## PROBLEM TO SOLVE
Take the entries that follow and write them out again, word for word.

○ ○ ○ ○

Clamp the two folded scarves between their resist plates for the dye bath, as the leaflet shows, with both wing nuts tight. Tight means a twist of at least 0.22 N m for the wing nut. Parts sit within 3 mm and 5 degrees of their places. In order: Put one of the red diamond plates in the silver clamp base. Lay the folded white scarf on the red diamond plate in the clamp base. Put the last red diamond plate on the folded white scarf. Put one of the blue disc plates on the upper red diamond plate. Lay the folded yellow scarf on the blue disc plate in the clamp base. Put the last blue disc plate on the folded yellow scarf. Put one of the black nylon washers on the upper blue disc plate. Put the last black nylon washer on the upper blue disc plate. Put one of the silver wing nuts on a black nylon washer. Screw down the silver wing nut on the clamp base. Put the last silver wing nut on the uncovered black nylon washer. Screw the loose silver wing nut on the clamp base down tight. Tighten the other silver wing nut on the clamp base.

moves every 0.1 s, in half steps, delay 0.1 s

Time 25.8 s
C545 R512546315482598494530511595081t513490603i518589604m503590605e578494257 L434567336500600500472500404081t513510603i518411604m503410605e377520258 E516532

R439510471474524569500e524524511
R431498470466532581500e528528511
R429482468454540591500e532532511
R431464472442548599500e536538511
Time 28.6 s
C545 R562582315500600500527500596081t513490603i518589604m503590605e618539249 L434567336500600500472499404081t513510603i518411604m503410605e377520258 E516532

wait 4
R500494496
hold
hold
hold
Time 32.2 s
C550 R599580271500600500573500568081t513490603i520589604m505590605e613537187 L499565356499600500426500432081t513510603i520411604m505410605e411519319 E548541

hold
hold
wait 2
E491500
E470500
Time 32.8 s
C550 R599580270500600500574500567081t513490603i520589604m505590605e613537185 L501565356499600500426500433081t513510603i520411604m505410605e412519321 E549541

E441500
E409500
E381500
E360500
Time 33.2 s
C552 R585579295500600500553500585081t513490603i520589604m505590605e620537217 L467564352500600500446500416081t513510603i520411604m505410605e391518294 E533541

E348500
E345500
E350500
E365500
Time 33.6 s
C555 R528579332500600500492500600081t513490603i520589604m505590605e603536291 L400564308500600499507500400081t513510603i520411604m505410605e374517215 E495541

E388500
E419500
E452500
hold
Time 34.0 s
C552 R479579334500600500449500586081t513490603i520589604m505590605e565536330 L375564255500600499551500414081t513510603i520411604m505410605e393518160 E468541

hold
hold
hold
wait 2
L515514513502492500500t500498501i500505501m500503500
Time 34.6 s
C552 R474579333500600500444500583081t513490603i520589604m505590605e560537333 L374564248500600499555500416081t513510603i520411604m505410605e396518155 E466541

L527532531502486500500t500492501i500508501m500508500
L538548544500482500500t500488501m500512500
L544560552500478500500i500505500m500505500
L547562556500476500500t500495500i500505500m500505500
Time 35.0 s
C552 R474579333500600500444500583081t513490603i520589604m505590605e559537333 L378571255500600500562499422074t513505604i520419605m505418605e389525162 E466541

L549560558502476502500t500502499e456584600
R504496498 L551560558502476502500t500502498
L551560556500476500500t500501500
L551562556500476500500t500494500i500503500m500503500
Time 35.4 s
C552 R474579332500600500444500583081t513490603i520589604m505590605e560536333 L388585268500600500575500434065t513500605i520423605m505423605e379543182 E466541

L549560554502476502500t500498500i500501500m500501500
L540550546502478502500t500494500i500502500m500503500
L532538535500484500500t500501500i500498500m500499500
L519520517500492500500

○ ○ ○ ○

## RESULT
Clamp the two folded scarves between their resist plates for the dye bath, as the leaflet shows, with both wing nuts tight. Tight means a twist of at least 0.22 N m for the wing nut. Parts sit within 3 mm and 5 degrees of their places. In order: Put one of the red diamond plates in the silver clamp base. Lay the folded white scarf on the red diamond plate in the clamp base. Put the last red diamond plate on the folded white scarf. Put one of the blue disc plates on the upper red diamond plate. Lay the folded yellow scarf on the blue disc plate in the clamp base. Put the last blue disc plate on the folded yellow scarf. Put one of the black nylon washers on the upper blue disc plate. Put the last black nylon washer on the upper blue disc plate. Put one of the silver wing nuts on a black nylon washer. Screw down the silver wing nut on the clamp base. Put the last silver wing nut on the uncovered black nylon washer. Screw the loose silver wing nut on the clamp base down tight. Tighten the other silver wing nut on the clamp base.

moves every 0.1 s, in half steps, delay 0.1 s

Time 25.8 s
C545 R512546315482598494530511595081t513490603i518589604m503590605e578494257 L434567336500600500472500404081t513510603i518411604m503410605e377520258 E516532

R439510471474524569500e524524511
R431498470466532581500e528528511
R429482468454540591500e532532511
R431464472442548599500e536538511
Time 28.6 s
C545 R562582315500600500527500596081t513490603i518589604m503590605e618539249 L434567336500600500472499404081t513510603i518411604m503410605e377520258 E516532

wait 4
R500494496
hold
hold
hold
Time 32.2 s
C550 R599580271500600500573500568081t513490603i520589604m505590605e613537187 L499565356499600500426500432081t513510603i520411604m505410605e411519319 E548541

hold
hold
wait 2
E491500
E470500
Time 32.8 s
C550 R599580270500600500574500567081t513490603i520589604m505590605e613537185 L501565356499600500426500433081t513510603i520411604m505410605e412519321 E549541

E441500
E409500
E381500
E360500
Time 33.2 s
C552 R585579295500600500553500585081t513490603i520589604m505590605e620537217 L467564352500600500446500416081t513510603i520411604m505410605e391518294 E533541

E348500
E345500
E350500
E365500
Time 33.6 s
C555 R528579332500600500492500600081t513490603i520589604m505590605e603536291 L400564308500600499507500400081t513510603i520411604m505410605e374517215 E495541

E388500
E419500
E452500
hold
Time 34.0 s
C552 R479579334500600500449500586081t513490603i520589604m505590605e565536330 L375564255500600499551500414081t513510603i520411604m505410605e393518160 E468541

hold
hold
hold
wait 2
L515514513502492500500t500498501i500505501m500503500
Time 34.6 s
C552 R474579333500600500444500583081t513490603i520589604m505590605e560537333 L374564248500600499555500416081t513510603i520411604m505410605e396518155 E466541

L527532531502486500500t500492501i500508501m500508500
L538548544500482500500t500488501m500512500
L544560552500478500500i500505500m500505500
L547562556500476500500t500495500i500505500m500505500
Time 35.0 s
C552 R474579333500600500444500583081t513490603i520589604m505590605e559537333 L378571255500600500562499422074t513505604i520419605m505418605e389525162 E466541

L549560558502476502500t500502499e456584600
R504496498 L551560558502476502500t500502498
L551560556500476500500t500501500
L551562556500476500500t500494500i500503500m500503500
Time 35.4 s
C552 R474579332500600500444500583081t513490603i520589604m505590605e560536333 L388585268500600500575500434065t513500605i520423605m505423605e379543182 E466541

L549560554502476502500t500498500i500501500m500501500
L540550546502478502500t500494500i500502500m500503500
L532538535500484500500t500501500i500498500m500499500
L519520517500492500500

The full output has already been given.